At one point, Ahmed succeeds in creating a "world without filthy Christian scum," but it's an apocalyptic wasteland. Why? Because he's created an existence "without forgiveness." You know, that abstract moral concept that is apparently exclusive to Christians who, by the way, haven't always been so super at forgiveness, either.

In the past, Simon actually gets to meet Jesus and reacts with all the awe and wonder of -- just kidding, he says this shit: 

As for Jesus, he A) somehow magically speaks English and B) is played by former American Idol contestant/current real estate agent Jason Castro (whose parents are Columbian, by the way). Simon tries to convince Jesus not to go through with the resurrection because he's seen part of a bootleg copy of The Passion of the Christ. Jesus insists that he's going through with it, never pausing to question what a "movie" is, and as he leaves, drops a Terminator reference.

This is perhaps a good point to pause and point out that this batshit crazy premise was already the basis for an actual comedy sketch. Back in 2002, Mad TV aired a Terminator parody in which the T-100 is similarly sent back in time to save Jesus' life. And as an added bonus, it's only 4 minutes instead of 109.

Meanwhile, Ram's girlfriend Amy is shot by Brandt, who, not to put too fine a point on it, has lost his faith. Ram tries to save her by stripping down to his underwear and using his clothes as a compress

Ram later meets up with Jesus and narrowly escapes a Roman Centurion who grabs Ram's underwear, exposing his ass crack.  

Was this scene shoehorned in just to add a little eye candy for the ladies in the audience? No, it's all an elaborate build-up to the eventual reveal that Ram changed history, and the Bible verse Mark 14:51 - 52 is about him: "A young man, wearing nothing but a linen garment, was following Jesus. When they seized him, he fled naked, leaving his garment behind."

Jesus, of course, returns from the dead with a full-on explosion. And as Simon dies, Ram comforts him by telling him that Jesus will be waiting in Heaven with a frat house full of beer, which somehow pacifies this cartoon character of a man.

In the end, Ram accepts Jesus and learns the power of forgiveness, refusing to revenge-kill Brandt. Then Brandt turns good and turns on Ahmed. Then Ram stabs Ahmed to death. 

Then every single death is negated by more time travel, including Heidi Montag's -- she gets saved by Ram after he travels back to make things right (while apparently giving every atrocity in human history a free pass).

Now obviously, there are a few things wrong with this movie. For one thing, the story's central arc is about our main character Ram Goldstein (a traditionally Jewish name), reluctantly accepting the teachings of Jesus Christ to please his girlfriend.
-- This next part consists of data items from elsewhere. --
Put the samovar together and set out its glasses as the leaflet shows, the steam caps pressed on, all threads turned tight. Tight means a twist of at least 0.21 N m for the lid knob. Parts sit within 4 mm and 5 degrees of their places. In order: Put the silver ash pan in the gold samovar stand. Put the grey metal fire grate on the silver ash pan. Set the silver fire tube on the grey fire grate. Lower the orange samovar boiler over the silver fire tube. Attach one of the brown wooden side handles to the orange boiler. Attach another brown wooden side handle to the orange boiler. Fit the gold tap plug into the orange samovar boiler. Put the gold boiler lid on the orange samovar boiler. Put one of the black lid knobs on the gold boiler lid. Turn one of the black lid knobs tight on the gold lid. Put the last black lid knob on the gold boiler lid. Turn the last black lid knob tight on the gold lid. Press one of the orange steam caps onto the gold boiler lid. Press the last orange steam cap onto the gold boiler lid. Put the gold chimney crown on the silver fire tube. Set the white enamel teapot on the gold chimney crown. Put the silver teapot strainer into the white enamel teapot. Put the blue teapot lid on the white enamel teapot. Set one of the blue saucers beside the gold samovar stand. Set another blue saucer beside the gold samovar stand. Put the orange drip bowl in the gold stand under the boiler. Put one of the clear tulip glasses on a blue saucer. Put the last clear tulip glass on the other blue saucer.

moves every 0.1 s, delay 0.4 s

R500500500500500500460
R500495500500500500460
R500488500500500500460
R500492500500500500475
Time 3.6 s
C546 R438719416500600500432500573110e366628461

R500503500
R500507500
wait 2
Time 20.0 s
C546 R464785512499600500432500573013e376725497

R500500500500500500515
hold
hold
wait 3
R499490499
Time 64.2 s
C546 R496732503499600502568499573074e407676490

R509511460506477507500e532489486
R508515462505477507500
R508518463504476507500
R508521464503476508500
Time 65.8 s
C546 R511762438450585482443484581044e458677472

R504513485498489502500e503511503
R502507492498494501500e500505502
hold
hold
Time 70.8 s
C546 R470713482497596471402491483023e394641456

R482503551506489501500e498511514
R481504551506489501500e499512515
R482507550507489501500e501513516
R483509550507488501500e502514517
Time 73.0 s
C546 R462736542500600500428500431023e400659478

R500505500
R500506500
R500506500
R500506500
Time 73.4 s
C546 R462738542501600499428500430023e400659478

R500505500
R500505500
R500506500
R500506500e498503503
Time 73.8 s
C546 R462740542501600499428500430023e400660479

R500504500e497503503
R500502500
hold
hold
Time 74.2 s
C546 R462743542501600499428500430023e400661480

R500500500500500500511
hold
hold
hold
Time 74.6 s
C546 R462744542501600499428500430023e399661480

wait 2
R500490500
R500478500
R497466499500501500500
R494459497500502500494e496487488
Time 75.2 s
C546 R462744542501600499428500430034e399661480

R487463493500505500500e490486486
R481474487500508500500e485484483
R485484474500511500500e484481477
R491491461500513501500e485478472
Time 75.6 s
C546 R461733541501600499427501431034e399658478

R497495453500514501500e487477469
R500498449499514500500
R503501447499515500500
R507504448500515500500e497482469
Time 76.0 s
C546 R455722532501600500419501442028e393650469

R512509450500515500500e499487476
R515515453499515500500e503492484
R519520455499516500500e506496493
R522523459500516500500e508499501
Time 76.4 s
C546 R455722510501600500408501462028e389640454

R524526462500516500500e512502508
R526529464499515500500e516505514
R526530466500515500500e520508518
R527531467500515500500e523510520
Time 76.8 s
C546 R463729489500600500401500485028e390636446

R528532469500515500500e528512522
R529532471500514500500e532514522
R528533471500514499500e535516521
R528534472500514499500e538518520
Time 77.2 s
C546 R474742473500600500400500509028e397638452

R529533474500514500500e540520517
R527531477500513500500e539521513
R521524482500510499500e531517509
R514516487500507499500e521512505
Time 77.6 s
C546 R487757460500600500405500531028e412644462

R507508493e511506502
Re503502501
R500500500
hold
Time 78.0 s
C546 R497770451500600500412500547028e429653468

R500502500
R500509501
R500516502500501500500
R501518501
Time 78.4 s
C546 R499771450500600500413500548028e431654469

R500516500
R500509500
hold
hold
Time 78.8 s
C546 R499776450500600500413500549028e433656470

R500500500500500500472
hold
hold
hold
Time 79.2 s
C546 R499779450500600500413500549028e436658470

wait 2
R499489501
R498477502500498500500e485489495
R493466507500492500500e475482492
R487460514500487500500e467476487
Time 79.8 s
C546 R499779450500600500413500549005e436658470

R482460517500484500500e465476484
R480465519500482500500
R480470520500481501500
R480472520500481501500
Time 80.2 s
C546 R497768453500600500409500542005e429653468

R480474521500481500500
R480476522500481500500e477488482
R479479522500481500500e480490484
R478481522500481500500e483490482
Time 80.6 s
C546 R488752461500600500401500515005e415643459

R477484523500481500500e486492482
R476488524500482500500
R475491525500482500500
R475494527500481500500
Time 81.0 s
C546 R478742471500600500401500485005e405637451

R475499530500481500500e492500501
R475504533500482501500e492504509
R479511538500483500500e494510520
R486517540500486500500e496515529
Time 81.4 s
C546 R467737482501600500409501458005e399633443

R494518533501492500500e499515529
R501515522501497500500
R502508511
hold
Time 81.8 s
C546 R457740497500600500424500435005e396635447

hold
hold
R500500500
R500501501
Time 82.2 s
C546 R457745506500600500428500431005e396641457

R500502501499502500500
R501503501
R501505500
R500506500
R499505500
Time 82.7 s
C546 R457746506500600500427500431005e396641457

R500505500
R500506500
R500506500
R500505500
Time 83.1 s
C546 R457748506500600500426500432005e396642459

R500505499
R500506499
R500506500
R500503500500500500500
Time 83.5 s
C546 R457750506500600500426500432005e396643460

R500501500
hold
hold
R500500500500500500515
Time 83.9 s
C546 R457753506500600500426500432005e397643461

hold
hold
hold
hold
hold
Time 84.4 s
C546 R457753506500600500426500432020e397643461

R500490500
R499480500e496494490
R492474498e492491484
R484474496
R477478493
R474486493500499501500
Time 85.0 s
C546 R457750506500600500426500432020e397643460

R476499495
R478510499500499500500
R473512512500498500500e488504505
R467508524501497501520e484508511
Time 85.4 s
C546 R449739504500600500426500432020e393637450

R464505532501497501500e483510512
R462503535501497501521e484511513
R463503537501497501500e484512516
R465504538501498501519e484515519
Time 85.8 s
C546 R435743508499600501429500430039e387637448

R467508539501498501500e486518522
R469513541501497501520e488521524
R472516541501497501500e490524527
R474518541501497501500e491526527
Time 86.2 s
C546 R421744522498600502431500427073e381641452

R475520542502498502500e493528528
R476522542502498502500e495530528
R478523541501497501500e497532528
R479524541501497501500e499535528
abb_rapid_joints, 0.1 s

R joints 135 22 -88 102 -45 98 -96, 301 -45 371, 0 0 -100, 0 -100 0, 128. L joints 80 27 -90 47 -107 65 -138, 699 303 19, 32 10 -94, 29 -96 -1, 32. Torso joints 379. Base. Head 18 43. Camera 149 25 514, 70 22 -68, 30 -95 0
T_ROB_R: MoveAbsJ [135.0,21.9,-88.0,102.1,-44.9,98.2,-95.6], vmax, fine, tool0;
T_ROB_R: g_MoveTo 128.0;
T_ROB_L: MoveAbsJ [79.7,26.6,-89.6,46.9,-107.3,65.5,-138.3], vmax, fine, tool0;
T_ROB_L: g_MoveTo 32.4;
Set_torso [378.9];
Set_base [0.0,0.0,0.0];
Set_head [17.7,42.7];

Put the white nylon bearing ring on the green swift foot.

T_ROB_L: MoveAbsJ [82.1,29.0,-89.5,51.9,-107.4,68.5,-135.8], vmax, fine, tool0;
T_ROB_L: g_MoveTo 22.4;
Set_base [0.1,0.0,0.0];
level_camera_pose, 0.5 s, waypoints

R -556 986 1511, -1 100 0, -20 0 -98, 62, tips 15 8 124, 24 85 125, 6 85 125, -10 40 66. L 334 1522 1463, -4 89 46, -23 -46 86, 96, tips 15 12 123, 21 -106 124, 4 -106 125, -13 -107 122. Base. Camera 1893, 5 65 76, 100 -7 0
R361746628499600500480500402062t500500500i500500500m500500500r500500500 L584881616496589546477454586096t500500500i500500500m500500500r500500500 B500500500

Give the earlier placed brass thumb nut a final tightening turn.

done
And the shadowy cabal of menacing Muslims literally plotting to murder Jesus and obliterate the Christian faith feels like a panicky Fox News segment came to life and wrote this screenplay. It's especially dumb because Islam "reveres both Jesus and his mother" and still considers him a "prophet of God." 

Naturally, there's a post-credits scene teeing up a sequel (one of the time-traveling versions of Ram and Amy get stuck 20 years in the future where America at war with ... The Anti-Christ), which if produced, may inadvertently prove that there is, in fact, no God.